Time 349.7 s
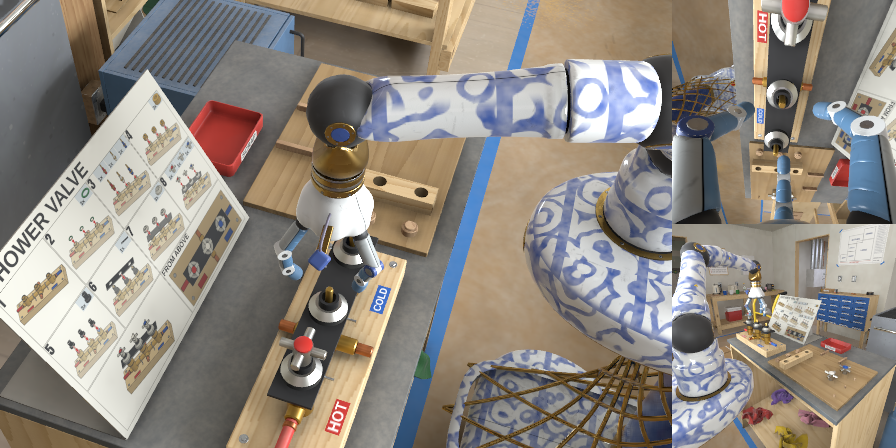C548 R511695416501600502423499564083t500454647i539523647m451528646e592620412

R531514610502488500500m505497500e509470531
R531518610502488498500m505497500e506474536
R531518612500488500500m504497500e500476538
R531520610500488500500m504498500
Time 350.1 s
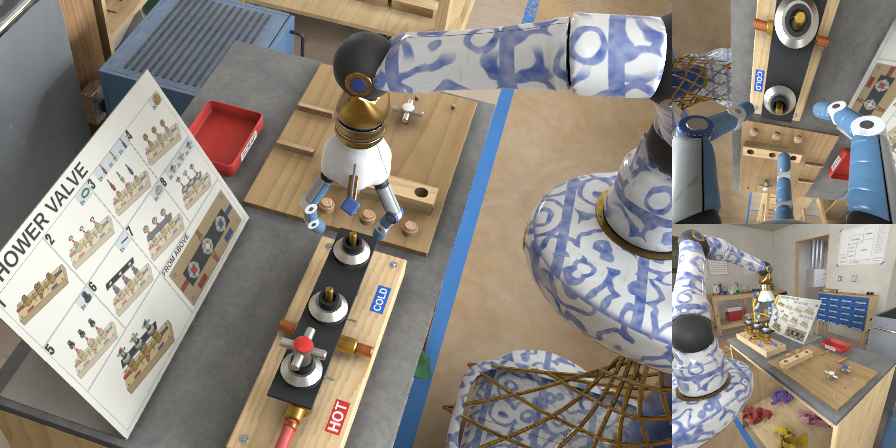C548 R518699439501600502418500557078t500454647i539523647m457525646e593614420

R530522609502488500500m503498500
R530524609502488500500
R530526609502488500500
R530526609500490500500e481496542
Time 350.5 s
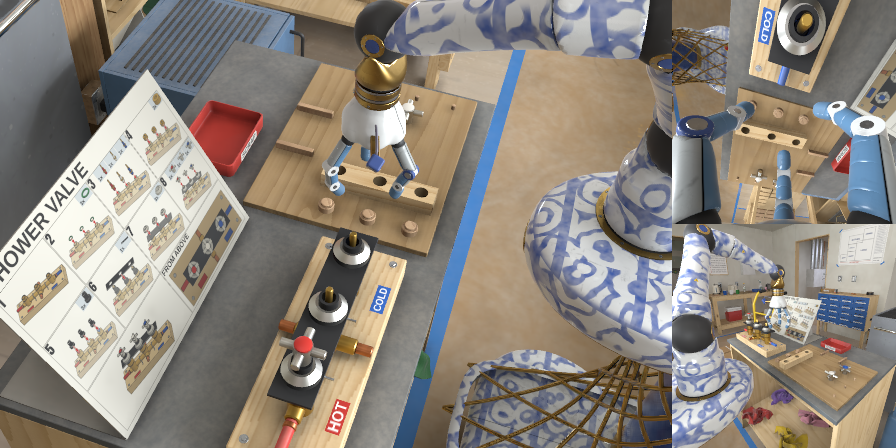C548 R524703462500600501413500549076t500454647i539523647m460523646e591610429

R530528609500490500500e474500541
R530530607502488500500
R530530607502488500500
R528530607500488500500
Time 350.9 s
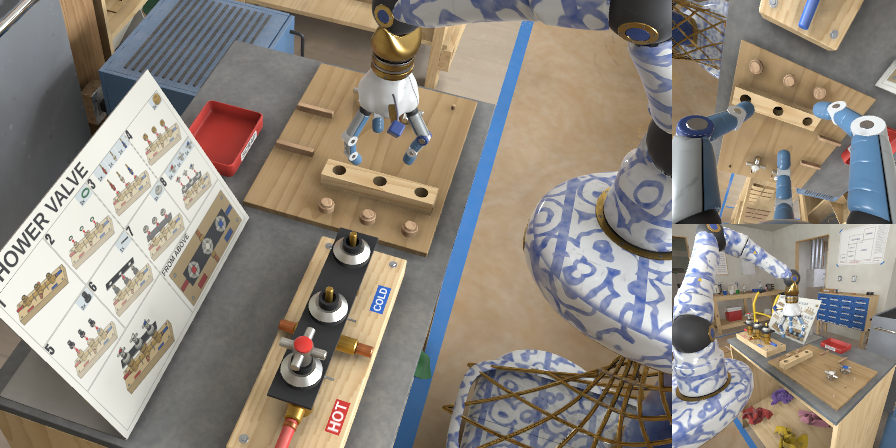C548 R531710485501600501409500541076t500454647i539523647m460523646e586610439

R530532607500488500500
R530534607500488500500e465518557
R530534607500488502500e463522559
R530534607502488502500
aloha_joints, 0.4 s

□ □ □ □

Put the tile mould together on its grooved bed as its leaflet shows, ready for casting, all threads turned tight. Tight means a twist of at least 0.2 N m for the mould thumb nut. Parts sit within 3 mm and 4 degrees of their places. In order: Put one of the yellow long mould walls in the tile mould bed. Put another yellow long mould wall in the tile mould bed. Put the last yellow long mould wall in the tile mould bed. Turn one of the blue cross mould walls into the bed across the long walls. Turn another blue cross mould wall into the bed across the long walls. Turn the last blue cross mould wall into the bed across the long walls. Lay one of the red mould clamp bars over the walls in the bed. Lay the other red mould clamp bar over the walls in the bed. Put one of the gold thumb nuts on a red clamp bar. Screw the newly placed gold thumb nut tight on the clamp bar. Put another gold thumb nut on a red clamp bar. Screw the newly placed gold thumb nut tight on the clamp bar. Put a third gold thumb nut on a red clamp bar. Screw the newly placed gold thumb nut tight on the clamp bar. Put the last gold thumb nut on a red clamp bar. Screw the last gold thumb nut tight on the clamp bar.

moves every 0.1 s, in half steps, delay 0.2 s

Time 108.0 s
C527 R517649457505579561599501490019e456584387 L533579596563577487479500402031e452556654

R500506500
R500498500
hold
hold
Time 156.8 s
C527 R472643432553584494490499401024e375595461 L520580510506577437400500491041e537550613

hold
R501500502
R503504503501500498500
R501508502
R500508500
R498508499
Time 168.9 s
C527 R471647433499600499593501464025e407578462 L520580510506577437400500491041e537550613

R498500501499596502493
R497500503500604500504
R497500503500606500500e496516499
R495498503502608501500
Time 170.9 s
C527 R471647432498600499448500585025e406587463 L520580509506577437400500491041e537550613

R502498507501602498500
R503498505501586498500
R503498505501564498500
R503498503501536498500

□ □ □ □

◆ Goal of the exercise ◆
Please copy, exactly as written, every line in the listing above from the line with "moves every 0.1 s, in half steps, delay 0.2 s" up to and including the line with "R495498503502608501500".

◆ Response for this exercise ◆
moves every 0.1 s, in half steps, delay 0.2 s

Time 108.0 s
C527 R517649457505579561599501490019e456584387 L533579596563577487479500402031e452556654

R500506500
R500498500
hold
hold
Time 156.8 s
C527 R472643432553584494490499401024e375595461 L520580510506577437400500491041e537550613

hold
R501500502
R503504503501500498500
R501508502
R500508500
R498508499
Time 168.9 s
C527 R471647433499600499593501464025e407578462 L520580510506577437400500491041e537550613

R498500501499596502493
R497500503500604500504
R497500503500606500500e496516499
R495498503502608501500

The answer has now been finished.